From 2c866186b08049a9ee8bc6fd0631ac1b0922d56d Mon Sep 17 00:00:00 2001
From: =?UTF-8?q?Jan=20B=C3=B6hmer?= <jan.h.boehmer@gmx.de>
Date: Wed, 11 Sep 2019 17:00:03 +0200
Subject: [PATCH] Check permission when changing permissions for users.

---
 config/permissions.yaml    | 4 ++--
 src/Form/UserAdminForm.php | 2 +-
 2 files changed, 3 insertions(+), 3 deletions(-)

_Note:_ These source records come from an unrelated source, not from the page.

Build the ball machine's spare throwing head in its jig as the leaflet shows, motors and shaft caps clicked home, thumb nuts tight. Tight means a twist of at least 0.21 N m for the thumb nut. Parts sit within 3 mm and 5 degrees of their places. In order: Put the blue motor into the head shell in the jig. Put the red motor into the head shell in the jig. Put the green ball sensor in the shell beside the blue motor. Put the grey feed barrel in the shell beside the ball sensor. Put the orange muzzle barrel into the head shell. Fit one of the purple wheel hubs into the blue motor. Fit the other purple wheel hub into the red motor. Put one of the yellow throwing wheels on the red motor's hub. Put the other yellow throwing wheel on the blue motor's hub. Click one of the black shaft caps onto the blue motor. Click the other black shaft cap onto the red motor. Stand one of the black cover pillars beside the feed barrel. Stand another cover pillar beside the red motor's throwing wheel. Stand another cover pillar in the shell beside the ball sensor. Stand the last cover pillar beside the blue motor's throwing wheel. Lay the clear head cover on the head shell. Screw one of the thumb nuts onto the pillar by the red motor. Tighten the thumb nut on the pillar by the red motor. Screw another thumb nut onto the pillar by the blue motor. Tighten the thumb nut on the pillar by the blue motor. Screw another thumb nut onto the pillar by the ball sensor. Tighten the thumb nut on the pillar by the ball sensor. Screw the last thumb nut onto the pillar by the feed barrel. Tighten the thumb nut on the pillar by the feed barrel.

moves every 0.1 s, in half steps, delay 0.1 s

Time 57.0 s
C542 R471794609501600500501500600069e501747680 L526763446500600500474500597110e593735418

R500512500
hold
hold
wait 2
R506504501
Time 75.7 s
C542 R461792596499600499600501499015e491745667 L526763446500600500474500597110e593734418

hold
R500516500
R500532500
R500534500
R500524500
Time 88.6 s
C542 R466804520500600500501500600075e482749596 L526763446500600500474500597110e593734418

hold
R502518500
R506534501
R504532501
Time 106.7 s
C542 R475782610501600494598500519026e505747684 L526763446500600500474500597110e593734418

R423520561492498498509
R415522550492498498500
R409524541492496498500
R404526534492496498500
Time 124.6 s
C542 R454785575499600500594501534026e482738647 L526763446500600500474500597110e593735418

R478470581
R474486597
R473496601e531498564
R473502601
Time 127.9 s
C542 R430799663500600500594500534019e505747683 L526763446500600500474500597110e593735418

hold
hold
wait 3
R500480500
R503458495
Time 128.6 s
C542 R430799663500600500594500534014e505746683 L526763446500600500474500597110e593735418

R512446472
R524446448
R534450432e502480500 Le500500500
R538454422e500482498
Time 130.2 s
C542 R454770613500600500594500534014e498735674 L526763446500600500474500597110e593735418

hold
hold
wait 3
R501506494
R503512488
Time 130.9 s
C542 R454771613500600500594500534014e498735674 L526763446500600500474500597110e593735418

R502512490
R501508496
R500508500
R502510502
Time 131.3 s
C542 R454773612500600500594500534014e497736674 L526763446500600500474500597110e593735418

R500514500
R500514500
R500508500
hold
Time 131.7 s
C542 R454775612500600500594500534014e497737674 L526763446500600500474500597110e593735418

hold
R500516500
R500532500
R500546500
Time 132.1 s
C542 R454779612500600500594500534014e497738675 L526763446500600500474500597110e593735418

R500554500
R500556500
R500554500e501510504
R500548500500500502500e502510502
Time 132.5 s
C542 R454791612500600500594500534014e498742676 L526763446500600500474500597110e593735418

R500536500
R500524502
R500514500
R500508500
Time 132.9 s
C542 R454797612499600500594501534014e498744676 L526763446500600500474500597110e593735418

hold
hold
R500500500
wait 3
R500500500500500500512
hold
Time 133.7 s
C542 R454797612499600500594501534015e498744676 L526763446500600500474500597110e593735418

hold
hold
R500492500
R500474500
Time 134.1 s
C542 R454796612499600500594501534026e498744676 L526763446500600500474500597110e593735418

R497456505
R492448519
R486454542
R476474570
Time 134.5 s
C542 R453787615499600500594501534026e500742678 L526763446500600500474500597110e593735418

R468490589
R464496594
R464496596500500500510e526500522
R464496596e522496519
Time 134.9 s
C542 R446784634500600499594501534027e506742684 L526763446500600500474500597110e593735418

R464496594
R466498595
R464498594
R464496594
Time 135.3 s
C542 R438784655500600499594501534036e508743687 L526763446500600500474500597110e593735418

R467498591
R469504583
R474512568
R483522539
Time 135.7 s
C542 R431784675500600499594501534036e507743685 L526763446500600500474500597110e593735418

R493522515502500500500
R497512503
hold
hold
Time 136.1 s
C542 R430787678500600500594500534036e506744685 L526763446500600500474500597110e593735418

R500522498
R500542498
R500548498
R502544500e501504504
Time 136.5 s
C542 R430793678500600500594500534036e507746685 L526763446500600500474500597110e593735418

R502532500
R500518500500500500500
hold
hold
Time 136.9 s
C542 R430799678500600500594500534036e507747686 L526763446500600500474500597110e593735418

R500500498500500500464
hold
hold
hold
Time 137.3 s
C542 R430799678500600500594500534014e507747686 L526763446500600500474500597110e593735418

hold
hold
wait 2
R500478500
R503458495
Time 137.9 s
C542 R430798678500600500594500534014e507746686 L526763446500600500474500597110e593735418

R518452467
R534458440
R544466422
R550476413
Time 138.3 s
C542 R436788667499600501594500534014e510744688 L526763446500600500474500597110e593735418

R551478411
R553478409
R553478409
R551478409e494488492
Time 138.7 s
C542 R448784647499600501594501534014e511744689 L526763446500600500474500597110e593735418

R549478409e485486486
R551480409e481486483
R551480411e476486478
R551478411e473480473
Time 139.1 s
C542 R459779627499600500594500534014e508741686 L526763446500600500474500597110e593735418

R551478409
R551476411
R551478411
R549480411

diff --git a/config/permissions.yaml b/config/permissions.yaml
index 5dad5f3b..47ba61e2 100644
--- a/config/permissions.yaml
+++ b/config/permissions.yaml
@@ -239,7 +239,7 @@ perms: # Here comes a list with all Permission names (they have a perm_[name] co
         bit: 4
       delete:
         label: "perm.delete"
-        alsoSet: ['read', 'edit']
+        alsoSet: ['read', 'edit_username', 'edit_infos']
         bit: 8
       edit_username:
         label: "perm.users.edit_user_name"
@@ -259,7 +259,7 @@ perms: # Here comes a list with all Permission names (they have a perm_[name] co
         bit: 12
       set_password:
         label: "perm.users.set_password"
-        alsoSet: 'set_read'
+        alsoSet: 'read'
         bit: 14
       change_user_settings:
         label: "perm.users.change_user_settings"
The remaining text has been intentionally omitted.